In the protests that followed the overturning of Roe v. Wade,  American women’s rights activists, inspired by their Latin American counterparts, began using green bandanas as a symbol of reproductive justice. During the midterm elections of November 2022, abortion was cited by the public as a driving reason to vote, even across party lines. In fact, during the midterm election as well, states like California, Vermont, and Michigan voted to codify abortion rights into their state constitutions. In addition, Kentucky voters rejected a bill that would have established that the state constitution does not protect abortion rights. 

The support for abortion in the 2022 midterm elections is consistent with opinion polls on abortion. In fact, 61 per cent of Americans, a clear majority, support abortion being legal in most or all cases, while only 37 per cent of Americans believe that it should be illegal in most or all cases. Moreover, the partisan divide is even more shocking: 80 per cent of Democrats believe that abortions should be legal in most or all cases, while only 38 per cent of Republicans agree. 
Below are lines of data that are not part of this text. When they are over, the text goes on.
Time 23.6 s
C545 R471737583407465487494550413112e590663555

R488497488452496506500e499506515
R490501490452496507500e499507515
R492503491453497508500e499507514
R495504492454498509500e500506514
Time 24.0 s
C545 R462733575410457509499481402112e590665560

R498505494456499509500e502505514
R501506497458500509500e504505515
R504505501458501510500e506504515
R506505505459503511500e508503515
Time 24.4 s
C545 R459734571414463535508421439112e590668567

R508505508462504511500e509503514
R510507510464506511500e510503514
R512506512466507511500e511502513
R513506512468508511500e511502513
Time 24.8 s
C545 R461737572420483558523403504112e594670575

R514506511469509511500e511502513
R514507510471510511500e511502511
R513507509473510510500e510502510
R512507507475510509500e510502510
May 2022 abortion protest at Foley Square. Photo by Legoktm licensed under licensed under CC BY-SA 2.0.

Latin American countries seem to be very slowly leaving behind their history of restricting reproductive rights. However, as we can see from the case of Ecuador, which only legalized abortions in case of rape, this fight is far from over. The United States was once a pioneer of reproductive rights as compared to its southern neighbours—it now seems to be in the process of moving backwards.

 

Edited by Max Rosen.

Featured image: Feminist march in Bogotá, Colombia. The sign reads “Until abortion is free in all of Latin America.” The picture was taken by Valeria Borrero, a Colombian student, and friend of the author, who attended the protest.